Nixon, daha sonra Dışişleri Bakanı da olan Henry Kissinger’a, düşman komünist ülkelerin liderlerini, özellikle baskı altındayken düzensiz ve değişken olabileceğine ikna etmesi talimatını vermişti. “Realpolitik”in kurnaz bir taktisyeni olan Kissinger da “deli adam oyunu”nu benimsemişti. Nixon’ın aşırı içkiden de kaynaklanan sözde dengesiz doğasını öne çıkarmaktaki amaç, rakipler üzerinde onu kızdırmanın mantıksız, hatta nükleer bir tepkiyle sonuçlanabileceği korkusunu uyandırmaktı. Bu korku, rakipleri davranışlarını kontrol etmeye zorlayacaktı.  Kissinger’ın talimatları doğrultusunda Moskova’yı ziyaret eden Beyaz Saray danışmanı Leonard Garment, Sovyet yetkililere Nixon’ın “biraz paranoyak” ve “tahmin edilemeyecek kadar öngörülemez bir kişilik” olduğunu söyleyerek kafaları karıştırıyordu.

Nixon ve Kissinger, Kuzey Vietnam ve Sovyetler Birliği üzerinde yeterli baskıyı oluşturacağı ve Vietnam Savaşı’nı ABD’nin pozisyonuna daha yakın bir şekilde sona erdirmek için müzakere masasında bir avantaj elde edeceği umuduyla, bedeli ne olursa olsun sabrını yitirmiş ve mantıksız bir görüntü sunmak istiyordu. Başkan Nixon, “deli adam” imajına uygun olarak, Sovyetler Birliği’nin ABD tehdidini dikkate alacağını umarak, iç kamuoyunu ve ABD müttefiklerini karanlıkta tutarak, 1969 Ekim ayı ortalarından sonlarına kadar ABD’nin küresel nükleer alarm seviyesini gizlice ve kitlesel olarak yükseltmişti.
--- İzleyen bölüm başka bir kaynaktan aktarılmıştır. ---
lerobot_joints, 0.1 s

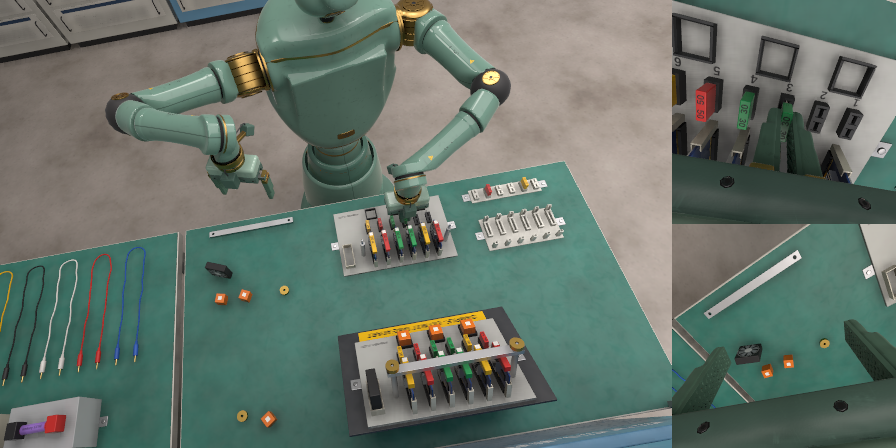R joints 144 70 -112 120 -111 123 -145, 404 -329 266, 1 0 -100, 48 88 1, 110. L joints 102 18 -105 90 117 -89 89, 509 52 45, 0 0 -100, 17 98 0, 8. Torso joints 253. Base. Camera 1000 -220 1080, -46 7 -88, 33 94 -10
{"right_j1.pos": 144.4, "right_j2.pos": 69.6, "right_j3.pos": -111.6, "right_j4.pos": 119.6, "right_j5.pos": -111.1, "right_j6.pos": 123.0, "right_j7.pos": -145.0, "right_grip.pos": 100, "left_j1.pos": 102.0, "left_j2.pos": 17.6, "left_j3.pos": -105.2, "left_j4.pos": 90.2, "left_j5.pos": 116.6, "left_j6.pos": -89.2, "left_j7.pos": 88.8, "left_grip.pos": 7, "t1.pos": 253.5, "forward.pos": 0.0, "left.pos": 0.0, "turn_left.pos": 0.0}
Bu dönemde ABD ordusu nükleer silahlı B-52 bombardıman uçaklarının Sovyet hava sahasında uzun süreli bir devriye gezmesi de dahil olmak üzere, Batı Avrupa’da, Orta Doğu’da, Atlantik Okyanusu’nda, Pasifik Okyanusu’nda ve Japon Denizi’nde bir dizi askeri tatbikat gerçekleştirdi. Ancak Nixon’ın “deli adam teorisi” istenen etkiyi yaratmadı. Sovyet liderliği ABD ile Sovyetler Birliği arasında nükleer savaş riskini artırmasına rağmen “1969 küresel nükleer alarmı”na kayıtsız kaldı. Nixon da görev süresinin başlarında Vietnam Savaşı’nı sona erdirmeyi başaramayacaktı.
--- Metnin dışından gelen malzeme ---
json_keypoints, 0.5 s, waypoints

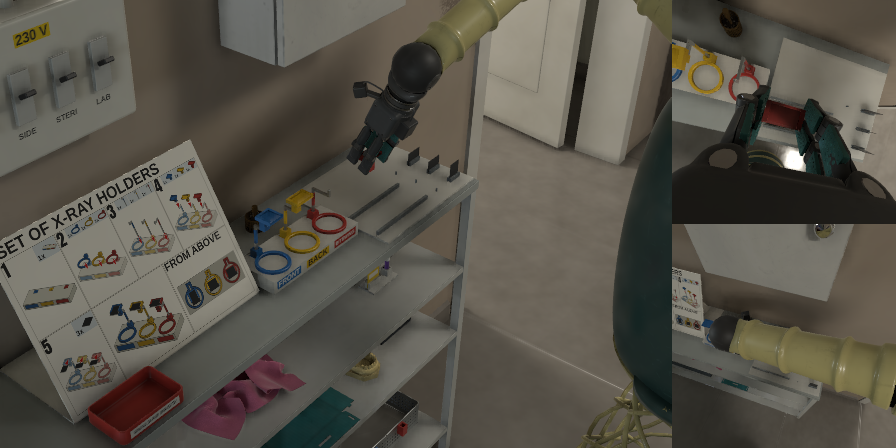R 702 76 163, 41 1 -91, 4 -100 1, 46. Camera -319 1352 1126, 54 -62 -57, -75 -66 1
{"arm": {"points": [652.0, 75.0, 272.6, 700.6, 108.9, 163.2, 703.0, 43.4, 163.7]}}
Nixon rasyonel hesaplamalarla dolu küresel bir nükleer alarm uygulamıştı. ABD’nin Sovyetler Birliği’ne sabrının tükendiğini hissettirecek şekilde ama aşırı provokatif olmadan hareket etmesini istiyordu. Nixon siyasi nedenlerle Amerikan halkını ve müttefiklerini telaşlandırmak istemiyordu. Bu çelişkili talepler ABD ordusunu emirleri yerine getirme konusunda şüpheye düşürmekle kalmadı, aynı zamanda Sovyetlerin Nixon’ın blöf yaptığını görmesini kolaylaştırdı.

Yine de Nixon, “deli adam teorisi”nin doğru bir yaklaşım olduğunu savunmaya devam etti. Nixon 1980’de yayınlanan “The Real War (Gerçek Savaş)” kitabında da “öngörülemezliğin” önemine değiniyordu. Nixon, Dwight D. Eisenhower döneminde ABD başkan Yardımcısıydı. Eisenhower’dan “savaşta sertlik politikası”nın özünü öğrendiğine inandığını belirten Nixon şöyle diyordu:  “Düşmanınız sizi öngörülemez ve hatta pervasız olarak algılarsa, size karşı temkinli olacak ve aşırı taleplerde bulunma olasılığı azalacaktır. Sonuç olarak rakibinizin pes etme olasılığı artar ve öngörülemez başkan biraz daha iyi durumda olur.”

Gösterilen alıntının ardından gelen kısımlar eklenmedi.